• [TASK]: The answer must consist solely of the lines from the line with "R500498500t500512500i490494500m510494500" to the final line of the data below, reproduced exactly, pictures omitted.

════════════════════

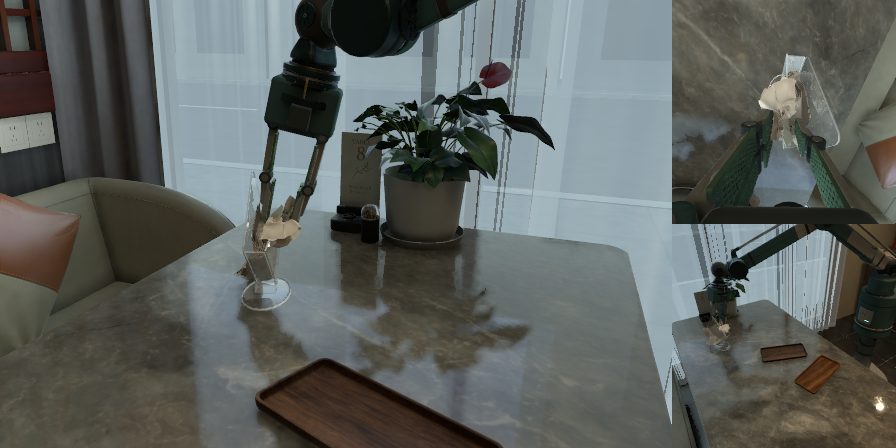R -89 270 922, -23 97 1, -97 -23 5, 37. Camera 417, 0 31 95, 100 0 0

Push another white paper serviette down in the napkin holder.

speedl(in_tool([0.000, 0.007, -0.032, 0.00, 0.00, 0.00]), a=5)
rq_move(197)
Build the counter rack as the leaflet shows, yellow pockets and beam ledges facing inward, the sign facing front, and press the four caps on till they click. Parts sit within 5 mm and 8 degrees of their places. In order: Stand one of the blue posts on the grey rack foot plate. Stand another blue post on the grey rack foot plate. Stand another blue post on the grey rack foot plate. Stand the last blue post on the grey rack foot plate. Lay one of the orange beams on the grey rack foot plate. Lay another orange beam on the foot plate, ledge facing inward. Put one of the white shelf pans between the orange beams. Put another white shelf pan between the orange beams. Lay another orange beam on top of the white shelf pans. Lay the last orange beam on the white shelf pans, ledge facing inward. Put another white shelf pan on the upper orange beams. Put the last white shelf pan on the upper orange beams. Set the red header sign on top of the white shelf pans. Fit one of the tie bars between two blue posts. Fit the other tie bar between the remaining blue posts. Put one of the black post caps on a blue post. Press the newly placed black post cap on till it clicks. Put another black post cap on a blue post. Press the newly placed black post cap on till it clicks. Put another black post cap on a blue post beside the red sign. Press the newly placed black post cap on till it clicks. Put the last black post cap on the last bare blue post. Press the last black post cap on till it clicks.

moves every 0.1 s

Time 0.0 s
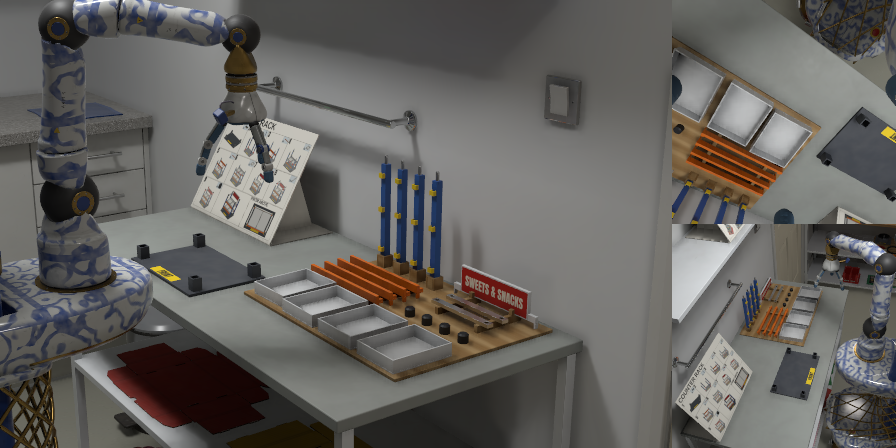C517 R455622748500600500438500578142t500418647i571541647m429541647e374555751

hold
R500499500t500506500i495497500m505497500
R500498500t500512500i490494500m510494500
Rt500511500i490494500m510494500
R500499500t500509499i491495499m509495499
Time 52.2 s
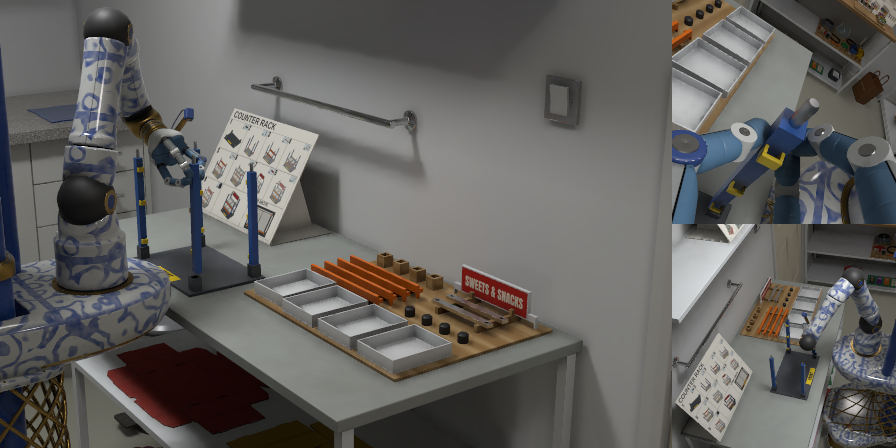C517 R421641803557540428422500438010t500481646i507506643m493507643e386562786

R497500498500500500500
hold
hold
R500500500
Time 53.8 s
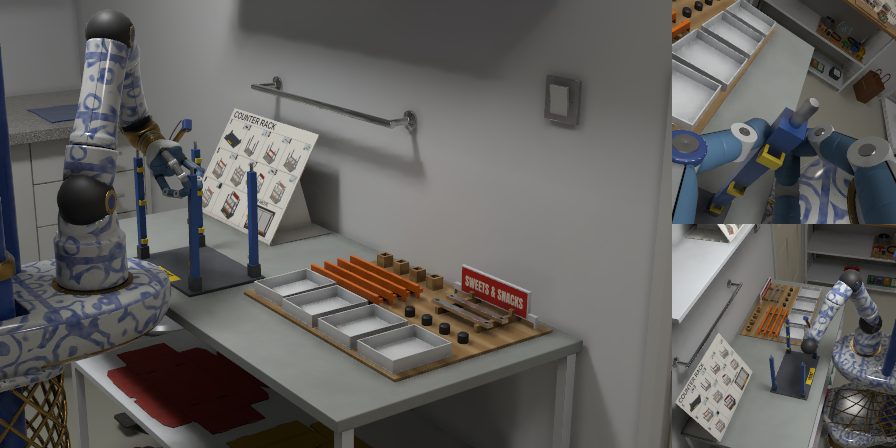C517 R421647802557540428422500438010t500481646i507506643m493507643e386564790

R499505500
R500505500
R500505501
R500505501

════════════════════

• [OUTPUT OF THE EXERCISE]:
R500498500t500512500i490494500m510494500
Rt500511500i490494500m510494500
R500499500t500509499i491495499m509495499
Time 52.2 s
C517 R421641803557540428422500438010t500481646i507506643m493507643e386562786

R497500498500500500500
hold
hold
R500500500
Time 53.8 s
C517 R421647802557540428422500438010t500481646i507506643m493507643e386564790

R499505500
R500505500
R500505501
R500505501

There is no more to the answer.